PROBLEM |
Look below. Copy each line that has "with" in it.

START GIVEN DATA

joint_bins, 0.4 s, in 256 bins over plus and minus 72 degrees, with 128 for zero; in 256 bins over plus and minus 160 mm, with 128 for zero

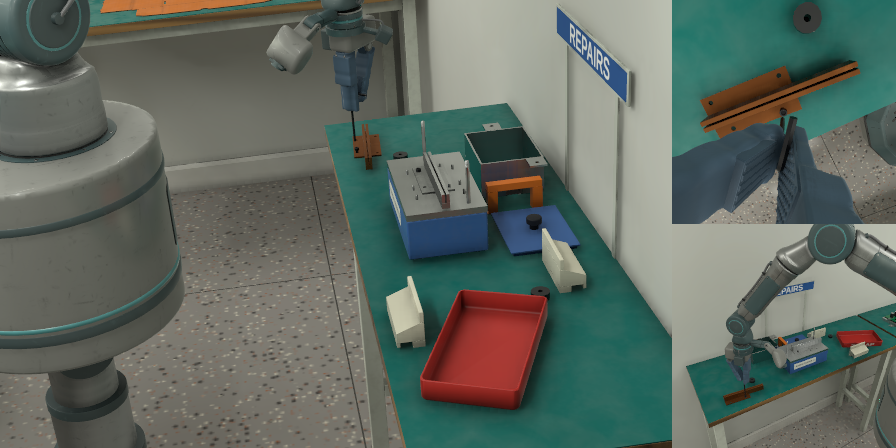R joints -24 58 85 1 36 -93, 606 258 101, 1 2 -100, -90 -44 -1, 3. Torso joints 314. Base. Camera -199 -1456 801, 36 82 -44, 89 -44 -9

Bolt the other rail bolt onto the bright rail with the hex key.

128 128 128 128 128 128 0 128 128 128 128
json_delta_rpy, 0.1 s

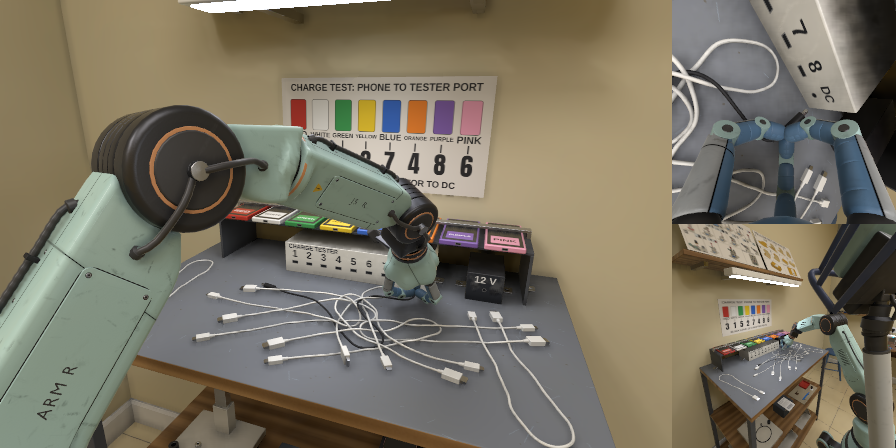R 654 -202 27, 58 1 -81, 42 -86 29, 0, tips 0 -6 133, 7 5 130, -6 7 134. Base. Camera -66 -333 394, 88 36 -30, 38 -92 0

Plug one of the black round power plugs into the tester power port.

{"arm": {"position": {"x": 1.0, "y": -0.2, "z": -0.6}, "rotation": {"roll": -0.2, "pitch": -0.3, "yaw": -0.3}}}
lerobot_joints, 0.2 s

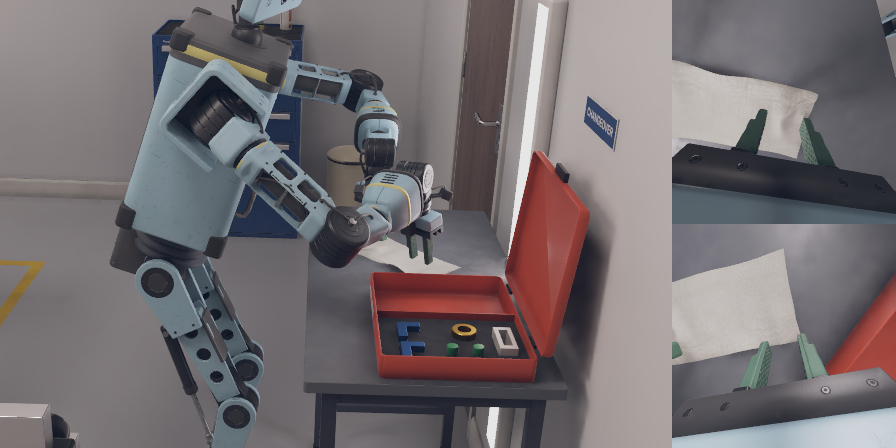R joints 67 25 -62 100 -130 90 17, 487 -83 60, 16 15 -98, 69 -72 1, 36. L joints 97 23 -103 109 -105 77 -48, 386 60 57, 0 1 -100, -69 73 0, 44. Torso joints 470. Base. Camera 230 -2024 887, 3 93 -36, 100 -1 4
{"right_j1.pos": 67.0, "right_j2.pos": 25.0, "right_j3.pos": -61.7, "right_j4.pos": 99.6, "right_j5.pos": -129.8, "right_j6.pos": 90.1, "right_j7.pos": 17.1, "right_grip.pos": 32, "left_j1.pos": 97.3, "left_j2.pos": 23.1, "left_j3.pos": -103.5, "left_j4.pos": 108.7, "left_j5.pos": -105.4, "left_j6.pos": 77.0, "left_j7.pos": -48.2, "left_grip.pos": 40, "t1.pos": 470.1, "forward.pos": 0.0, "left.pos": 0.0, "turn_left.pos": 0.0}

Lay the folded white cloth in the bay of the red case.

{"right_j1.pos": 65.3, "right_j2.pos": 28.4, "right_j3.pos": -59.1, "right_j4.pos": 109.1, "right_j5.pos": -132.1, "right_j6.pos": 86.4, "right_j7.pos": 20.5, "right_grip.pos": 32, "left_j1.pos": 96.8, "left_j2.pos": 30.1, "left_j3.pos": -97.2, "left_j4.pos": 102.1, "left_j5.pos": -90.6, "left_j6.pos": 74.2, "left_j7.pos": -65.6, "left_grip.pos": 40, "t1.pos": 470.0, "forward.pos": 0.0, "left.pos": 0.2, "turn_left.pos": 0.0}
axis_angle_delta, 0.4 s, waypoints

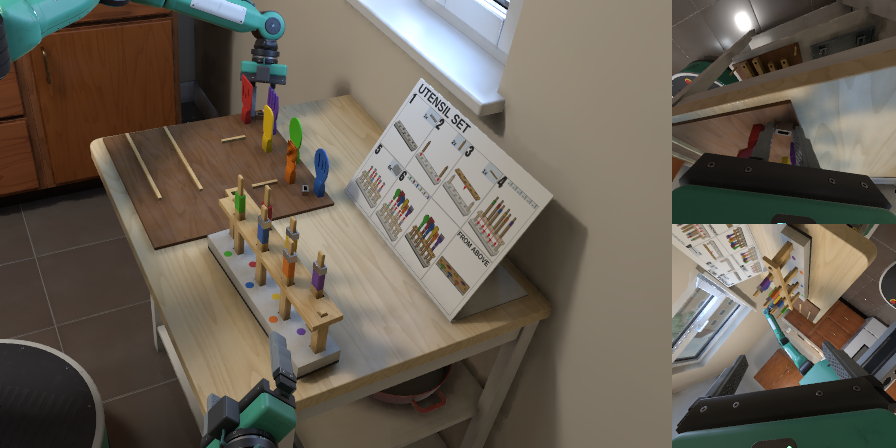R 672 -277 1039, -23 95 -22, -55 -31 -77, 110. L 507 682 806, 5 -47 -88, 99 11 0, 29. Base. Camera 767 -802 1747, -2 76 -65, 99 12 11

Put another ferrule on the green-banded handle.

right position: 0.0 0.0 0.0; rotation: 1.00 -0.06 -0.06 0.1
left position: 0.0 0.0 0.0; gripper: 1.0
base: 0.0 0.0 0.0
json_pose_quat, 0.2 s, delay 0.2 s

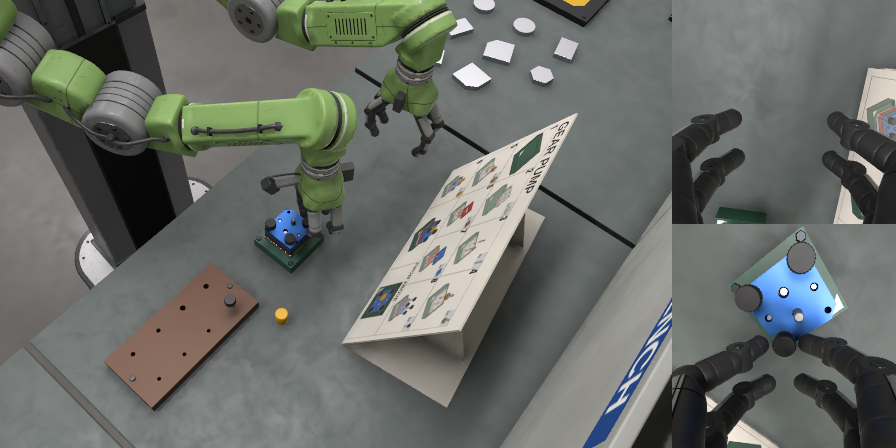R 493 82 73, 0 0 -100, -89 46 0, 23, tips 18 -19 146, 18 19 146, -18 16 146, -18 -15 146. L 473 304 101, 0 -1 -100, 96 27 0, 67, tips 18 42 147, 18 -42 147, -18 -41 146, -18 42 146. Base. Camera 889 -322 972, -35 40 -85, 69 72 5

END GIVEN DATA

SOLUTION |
joint_bins, 0.4 s, in 256 bins over plus and minus 72 degrees, with 128 for zero; in 256 bins over plus and minus 160 mm, with 128 for zero
Bolt the other rail bolt onto the bright rail with the hex key.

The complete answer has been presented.